Buffer pool extension (aka BPE) is an interesting feature of SQL Server 2014. Database administrators already know that memory is one of the key assets available for SQL Server. This is especially true for buffer pool memory, which plays an important role in storing data page and reducing the I/O demand. Nowadays, even if the memory has become cheaper, we are often facing limitations such as mid-size hardware configurations and increasing memory. All this can become difficult and may require a hardware upgrade that can be expensive. In the same time, increasing the disk capacity is no longer a challenge and can be handled more flexibly. Furthermore, solid-state drive technology has become relatively affordable over time. In short, adding disks to a server potentially becomes more cost-effective than adding memory for the mid-size hardware configurations. BPE was designed to address this issue by using the non-volatile memory to extend the buffer pool.

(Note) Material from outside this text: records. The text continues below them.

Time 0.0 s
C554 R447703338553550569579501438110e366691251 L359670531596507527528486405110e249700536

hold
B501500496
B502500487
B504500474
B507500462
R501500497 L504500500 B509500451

As mentioned by Microsoft the buffer pool extension provides benefits for specific cases:
- Increased random I/O throughput. Indeed, flash-based storage performs well with random IO but sequential IO can be less efficient than using a disk-based storage
- Reduced I/O latency by using a smart L1 and L2 caches with the buffer manager. Pages are moved between the L2 cache (SSD) and L1 cache (memory) by the buffer manager before it has to fetch the page from the disk with generally more latency.
- Only clean pages are written to the BPE. This ensures no data loss.
When I investigated this feature in more detail, I had the opportunity to read the official documentation and blog posts already published by Microsoft and the very interesting article Turbocharging DBMS Buffer Pool Using SSDs written by Do, J., Zhang, D., Patel, J., DeWitt, D., Naughton, J., and A. Halverson. I also listened to one of the interview of Evgeny Krivosheev (SQL Server Program Manager) about the buffer pool extension feature. I would like to precise that there are still blog posts on the web which claim some workloads work better with the buffer pool extension feature. Of course, the quick answer is yes for the reasons described above and this is not my goal here. This post is just an opportunity to share with you some of my investigations – but before, I have to warn you: We are still talking about CTP2 of SQL Server 2014 and some of the tools I used do not work perfectly. We will see this later in the post.
The first thing I noticed is the decision made to store data in SSD at the granularity level of pages rather than tables or files. This point is important because we can retrieve different pages of a table either in the memory, or in the SSD, or in the disk. As mentioned above, only clean pages are written to the buffer pool extension. There is still an exception that consists of writing a modified page (dirty) both into the database mdf file and into the BPE. This is a kind of optimization called dual-write optimization.
Let’s start with my first test in which I used a custom AdventureWorks2012 database with two bigTransactionHistory tables. Here some details about the size and number of rows of each of those tables:
The bigTransactionHistory table contains 31 billion of rows for a size of 2 GB approximately (data and indexes).
In my test, the AdventureWorks2012 database is configured as follows:
The mdf and ldf files are stored both on a slow drive (E:) which is a WDC USB disk (5200 RPM) with SATA/300. This is not an optimal configuration but for this test it’s ok.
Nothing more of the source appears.